Evidently, there’s no distinction being made between training and test sets; but we’ll stay with our 80:20 split anyway. We’ll successively remove all mentioned attributes, starting with the three that enabled 100% accuracy, and continuing our way up. Here are the results I obtained seeding the random number generator like so:

torch_manual_seed(777)

without	accuracy
`cap-color, population, habitat`	0.9938
`cap-color, population, habitat, stalk-surface-below-ring, stalk-color-above-ring`	1
`cap-color, population, habitat, stalk-surface-below-ring, stalk-color-above-ring, spore-print-color`	0.9994
`cap-color, population, habitat, stalk-surface-below-ring, stalk-color-above-ring, spore-print-color, odor`	0.9526

Still 95% correct … While experiments like this are fun, it looks like they can also tell us something serious: Imagine the case of so-called “debiasing” by removing features like race, gender, or income. How many proxy variables may still be left that allow for inferring the masked attributes?

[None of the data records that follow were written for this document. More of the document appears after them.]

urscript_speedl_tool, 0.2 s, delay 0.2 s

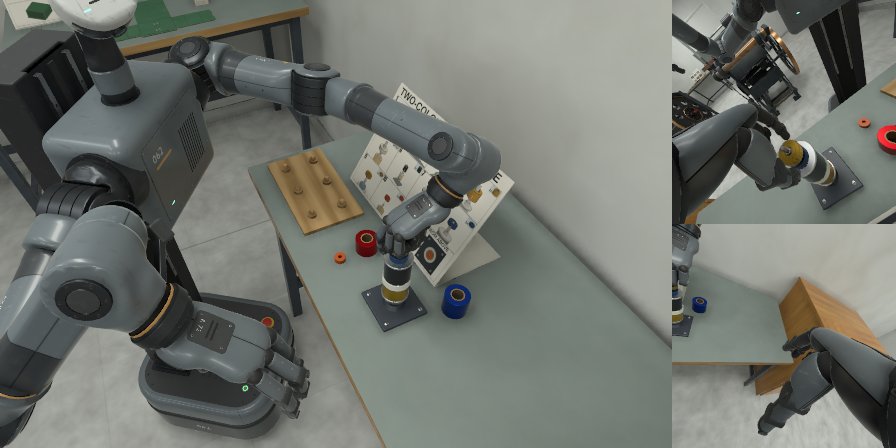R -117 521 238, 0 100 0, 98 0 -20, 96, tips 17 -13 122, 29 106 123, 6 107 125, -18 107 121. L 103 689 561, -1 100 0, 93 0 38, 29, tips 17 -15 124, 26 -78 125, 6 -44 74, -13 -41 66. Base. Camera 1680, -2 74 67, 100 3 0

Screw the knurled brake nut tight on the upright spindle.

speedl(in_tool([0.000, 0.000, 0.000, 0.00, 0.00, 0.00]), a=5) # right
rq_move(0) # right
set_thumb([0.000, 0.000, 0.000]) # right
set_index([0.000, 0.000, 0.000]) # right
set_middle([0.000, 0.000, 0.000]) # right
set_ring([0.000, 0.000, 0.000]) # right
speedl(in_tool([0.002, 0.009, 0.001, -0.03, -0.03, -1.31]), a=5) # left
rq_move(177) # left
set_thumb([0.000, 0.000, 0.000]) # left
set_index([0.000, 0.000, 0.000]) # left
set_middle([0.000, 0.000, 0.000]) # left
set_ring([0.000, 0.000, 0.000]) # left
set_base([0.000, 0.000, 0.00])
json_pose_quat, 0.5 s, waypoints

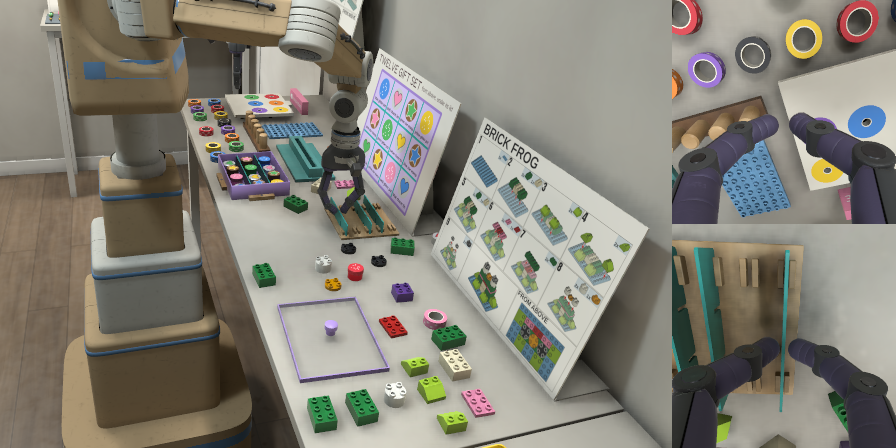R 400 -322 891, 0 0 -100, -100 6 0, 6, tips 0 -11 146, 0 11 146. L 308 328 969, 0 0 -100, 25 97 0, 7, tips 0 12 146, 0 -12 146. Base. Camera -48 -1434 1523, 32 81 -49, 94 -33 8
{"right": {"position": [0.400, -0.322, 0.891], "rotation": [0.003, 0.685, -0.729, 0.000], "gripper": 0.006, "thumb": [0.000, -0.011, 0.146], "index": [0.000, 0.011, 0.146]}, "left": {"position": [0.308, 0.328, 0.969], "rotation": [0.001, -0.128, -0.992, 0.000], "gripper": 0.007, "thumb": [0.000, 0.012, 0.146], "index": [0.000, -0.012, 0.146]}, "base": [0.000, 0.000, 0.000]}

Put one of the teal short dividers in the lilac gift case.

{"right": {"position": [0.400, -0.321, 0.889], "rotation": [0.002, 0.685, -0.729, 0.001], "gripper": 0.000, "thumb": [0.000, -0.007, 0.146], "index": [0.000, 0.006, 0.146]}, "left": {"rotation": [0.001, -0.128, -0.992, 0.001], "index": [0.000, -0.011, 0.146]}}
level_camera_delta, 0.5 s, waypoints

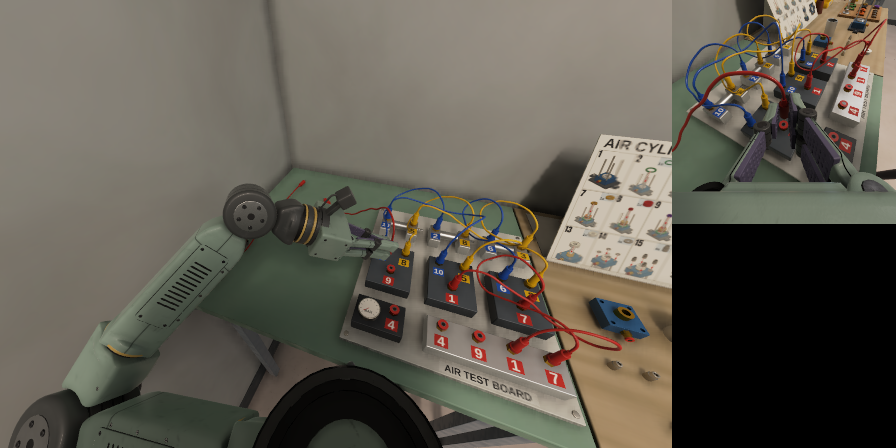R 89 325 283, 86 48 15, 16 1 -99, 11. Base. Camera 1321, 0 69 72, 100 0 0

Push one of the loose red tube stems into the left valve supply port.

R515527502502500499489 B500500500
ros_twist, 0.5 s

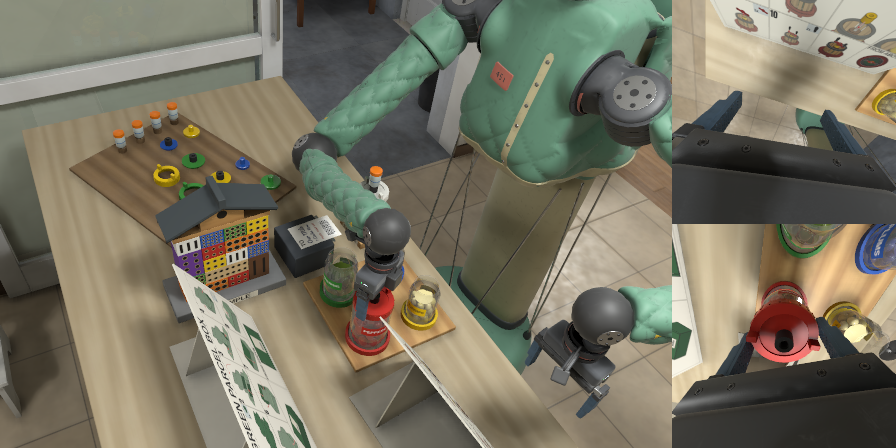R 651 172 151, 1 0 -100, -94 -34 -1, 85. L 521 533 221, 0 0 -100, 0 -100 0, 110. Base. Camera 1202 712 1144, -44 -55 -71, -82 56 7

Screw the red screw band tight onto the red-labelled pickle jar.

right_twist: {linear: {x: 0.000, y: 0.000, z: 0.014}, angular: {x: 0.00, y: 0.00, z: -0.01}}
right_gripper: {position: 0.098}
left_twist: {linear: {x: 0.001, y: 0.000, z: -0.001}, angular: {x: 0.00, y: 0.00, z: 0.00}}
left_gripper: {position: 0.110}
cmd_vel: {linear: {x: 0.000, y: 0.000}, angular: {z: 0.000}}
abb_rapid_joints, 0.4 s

14.7 A look at the hidden representations

Looking at the weight matrix of an embedding module, what we see are the learned representations of a feature’s values. The first categorical column was cap-shape; let’s extract its corresponding embeddings:

embedding_weights <- vector(mode = "list")
for (i in 1: length(model$embedder$embeddings)) {
  embedding_weights[[i]] <- model$embedder$embeddings[[i]]$parameters$weight$to(device = "cpu")
}

cap_shape_repr <- embedding_weights[[1]]
cap_shape_repr

torch_tensor
-0.0025 -0.1271  1.8077
-0.2367 -2.6165 -0.3363
-0.5264 -0.9455 -0.6702
 0.3057 -1.8139  0.3762
-0.8583 -0.7752  1.0954
 0.2740 -0.7513  0.4879
[ CPUFloatType{6,3} ]

The number of columns is three, since that’s what we chose when creating the embedding layer. The number of rows is six, matching the number of available categories. We may look up per-feature categories in the dataset description (agaricus-lepiota.names):

cap_shapes <- c("bell", "conical", "convex", "flat", "knobbed", "sunken")

For visualization, it’s convenient to do principal components analysis (but there are other options, like t-SNE). Here are the six cap shapes in two-dimensional space:

pca <- prcomp(cap_shape_repr, center = TRUE, scale. = TRUE, rank = 2)$x[, c("PC1", "PC2")]

pca %>%
  as.data.frame() %>%
  mutate(class = cap_shapes) %>%
  ggplot(aes(x = PC1, y = PC2)) +
  geom_point() +
  geom_label_repel(aes(label = class)) + 
  coord_cartesian(xlim = c(-2, 2), ylim = c(-2, 2)) +
  theme(aspect.ratio = 1) +
  theme_classic()

Naturally, how interesting you find the results depends on how much you care about the hidden representation of a variable. Analyses like these may quickly turn into an activity where extreme caution is to be applied, as any biases in the data will immediately translate into biased representations. Moreover, reduction to two-dimensional space may or may not be adequate.